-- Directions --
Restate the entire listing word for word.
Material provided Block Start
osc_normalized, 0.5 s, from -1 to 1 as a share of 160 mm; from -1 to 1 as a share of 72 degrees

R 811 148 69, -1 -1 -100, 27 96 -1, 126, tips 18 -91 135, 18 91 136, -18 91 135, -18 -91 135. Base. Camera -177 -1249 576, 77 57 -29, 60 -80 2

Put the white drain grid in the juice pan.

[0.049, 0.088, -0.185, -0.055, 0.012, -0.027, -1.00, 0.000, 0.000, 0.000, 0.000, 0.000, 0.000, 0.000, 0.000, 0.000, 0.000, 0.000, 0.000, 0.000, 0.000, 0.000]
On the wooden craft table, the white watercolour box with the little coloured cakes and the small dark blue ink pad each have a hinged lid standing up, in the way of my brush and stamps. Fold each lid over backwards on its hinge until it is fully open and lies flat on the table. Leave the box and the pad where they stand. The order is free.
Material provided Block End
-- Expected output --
osc_normalized, 0.5 s, from -1 to 1 as a share of 160 mm; from -1 to 1 as a share of 72 degrees

R 811 148 69, -1 -1 -100, 27 96 -1, 126, tips 18 -91 135, 18 91 136, -18 91 135, -18 -91 135. Base. Camera -177 -1249 576, 77 57 -29, 60 -80 2

Put the white drain grid in the juice pan.

[0.049, 0.088, -0.185, -0.055, 0.012, -0.027, -1.00, 0.000, 0.000, 0.000, 0.000, 0.000, 0.000, 0.000, 0.000, 0.000, 0.000, 0.000, 0.000, 0.000, 0.000, 0.000]
On the wooden craft table, the white watercolour box with the little coloured cakes and the small dark blue ink pad each have a hinged lid standing up, in the way of my brush and stamps. Fold each lid over backwards on its hinge until it is fully open and lies flat on the table. Leave the box and the pad where they stand. The order is free.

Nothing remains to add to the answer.